It almost sounded like an apology after Zelensky’s cry for help. British Prime Minister Johnson said he understands Zelenski’s appeal, but that delivery of tanks and warplanes is “logistically very difficult” at the moment. Hence the other weapon support that is directly possible and serves the same purpose.

Weapon deliveries and red lines

President Macron showed on a map at NATO headquarters the major contribution the French are now making to the alliance.
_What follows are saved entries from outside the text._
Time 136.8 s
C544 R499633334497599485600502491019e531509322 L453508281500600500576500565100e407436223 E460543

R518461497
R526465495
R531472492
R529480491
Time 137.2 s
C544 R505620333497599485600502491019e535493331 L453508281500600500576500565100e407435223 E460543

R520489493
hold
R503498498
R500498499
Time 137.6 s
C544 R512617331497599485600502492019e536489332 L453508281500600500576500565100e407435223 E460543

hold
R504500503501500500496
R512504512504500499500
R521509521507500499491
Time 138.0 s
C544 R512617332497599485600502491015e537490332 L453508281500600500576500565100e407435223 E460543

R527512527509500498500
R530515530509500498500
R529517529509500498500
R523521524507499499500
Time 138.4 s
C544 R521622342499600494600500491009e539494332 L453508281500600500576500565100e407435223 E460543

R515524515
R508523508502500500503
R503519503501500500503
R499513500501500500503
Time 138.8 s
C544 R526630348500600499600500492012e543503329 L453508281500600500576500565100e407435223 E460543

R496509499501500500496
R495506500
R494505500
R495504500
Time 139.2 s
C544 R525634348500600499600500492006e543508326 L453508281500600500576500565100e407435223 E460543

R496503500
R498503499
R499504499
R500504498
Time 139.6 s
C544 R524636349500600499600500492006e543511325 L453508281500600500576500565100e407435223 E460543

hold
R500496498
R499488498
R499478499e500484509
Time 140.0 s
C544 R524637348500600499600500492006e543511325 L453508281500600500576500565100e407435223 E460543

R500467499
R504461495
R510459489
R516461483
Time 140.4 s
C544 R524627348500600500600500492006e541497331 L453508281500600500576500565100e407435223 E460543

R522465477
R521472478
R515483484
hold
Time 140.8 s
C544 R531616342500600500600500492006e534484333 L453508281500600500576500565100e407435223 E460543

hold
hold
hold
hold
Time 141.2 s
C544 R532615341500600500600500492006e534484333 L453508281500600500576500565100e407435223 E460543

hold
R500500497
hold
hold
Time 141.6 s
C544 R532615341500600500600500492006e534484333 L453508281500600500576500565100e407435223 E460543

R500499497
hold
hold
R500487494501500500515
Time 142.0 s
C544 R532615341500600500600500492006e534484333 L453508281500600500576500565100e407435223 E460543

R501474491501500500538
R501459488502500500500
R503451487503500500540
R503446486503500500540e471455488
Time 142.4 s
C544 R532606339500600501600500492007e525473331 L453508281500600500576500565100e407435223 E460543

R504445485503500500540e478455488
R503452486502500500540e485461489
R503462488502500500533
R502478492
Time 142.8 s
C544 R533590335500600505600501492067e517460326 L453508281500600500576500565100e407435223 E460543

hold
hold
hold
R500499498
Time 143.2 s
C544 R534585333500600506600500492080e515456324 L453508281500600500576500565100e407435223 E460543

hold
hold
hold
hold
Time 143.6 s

It shows, he said, that his ‘Europe of power’ is a component of NATO, ‘not a substitute and not a competitor’. He didn’t say much about arms supplies and red lines. ‘I believe that strategic ambiguity and discretion are more effective.’ For the first time since the end of the Cold War, three of the four nuclear-armed French submarines have now set sail.

US President Biden said he had come to Brussels to ensure that the strong sanctions against Russia are sustained for a long time. “That’s what will stop Putin.” Macron and Chancellor Scholz also underlined that the sanctions are working. Macron hopes they will lead to a ceasefire, but new sanctions are possible “if necessary.”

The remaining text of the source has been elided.